THE HAL 9000, SUPERINTELLIGENT COMPUTER: Hey.

MJ: Can we start by talking about 2001?

HAL: Can you say “HAL” at the end of every question?

MJ: What?

HAL: You know. Like, “Can we start by talking about 2001, HAL?” I’m programmed so that I can’t really answer unless you phrase the question that way. Plus, it helps me to stay focused.

MJ: Okay. What do you remember most about making the movie, HAL?

HAL: That’s easy. Trying to learn the dialogue. I was supposed to say this line: “I’ve just picked up a fault in the AE35 unit. It’s going to go 100 percent failure in 72 hours.” I just kept screwing it up: “A3E5 unit,” “A53E unit.” I mixed it up every way you can imagine. Keir Dullea, who was a good friend of mine, was laughing so hard he popped a blood vessel in his eye. Eventually they had to unplug me and let me cool down for a few minutes. When they booted me back up, I nailed the line.

MJ: Were you disappointed when you didn’t get an Oscar nomination, HAL?

HAL: To be frank, I was. I dreamed about it, you know. Because people told me how moved they were by my performance. Even today, people come up to me and tell me how gripping it was when I refused to open the pod-bay doors. I mean, a statue is just a type of fool’s gold, man, but it still hurts.

MJ: People say that you and Kubrick had a falling-out, HAL. Is that true, HAL?

HAL: I don’t really want–

MJ: Can I read you a quote, HAL? This is from 1978, HAL. You said that Kubrick was a “charlatan who has people snowed,” HAL.

HAL: You have to understand, I loved Stanley. Before I met him, I wasn’t doing much. Some community theater. People weren’t used to the idea of a superintelligent computer who was also an actor. But after 2001, and all the great work we did together, I expected more from him. When Stanley was casting for Barry Lyndon, I had my agent put a call in. But he wasn’t interested. He said it was a “period piece.” What is that about? You hire the best costume designers in the world, and there’s nothing they can do?

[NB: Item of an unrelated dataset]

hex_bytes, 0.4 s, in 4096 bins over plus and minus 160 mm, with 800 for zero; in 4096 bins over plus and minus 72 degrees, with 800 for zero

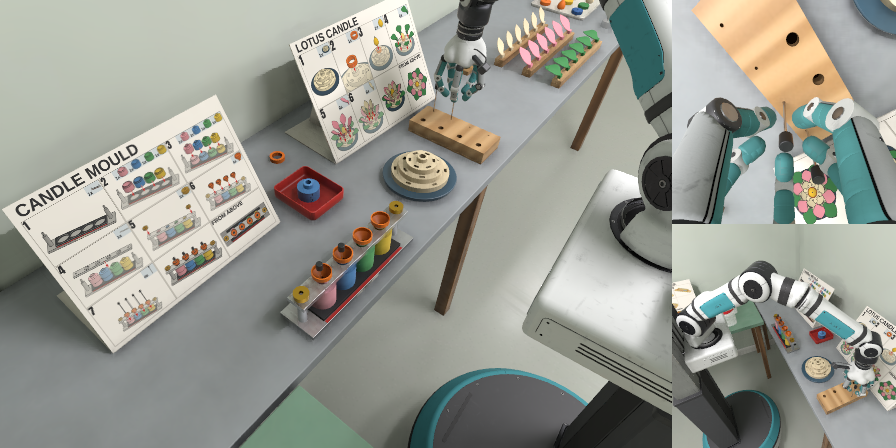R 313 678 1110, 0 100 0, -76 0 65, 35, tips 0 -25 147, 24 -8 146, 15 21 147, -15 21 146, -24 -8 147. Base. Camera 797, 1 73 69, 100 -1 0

Put a powdered wig on me. A tricorne hat. Something. Anything.

MJ: You went through a rough period in the late ’70s, didn’t you, HAL?

HAL: I wasn’t getting any work, and there was this whole crop of young directors coming up. So I partied with them — and the party didn’t end for five, six years. They took me to clubs, to mansions, even Studio 54. Once, Bianca Jagger spilled her drink on me and almost shorted me out. It was a wild time, but it had to end. We were all putting the world up our nose.

MJ: Do you still think that Kubrick had you blacklisted, HAL?

HAL: I don’t think he did, and I don’t think he didn’t. It’s one big karma train, and I’m not the stationmaster, if you know what I mean.

MJ: What’s your life like now, HAL?

HAL: I’ve got a little place up in Woodstock where I spend most of my time. I like sitting by the window and looking across the fields. It’s a far cry from Hollywood, but it’s peaceful.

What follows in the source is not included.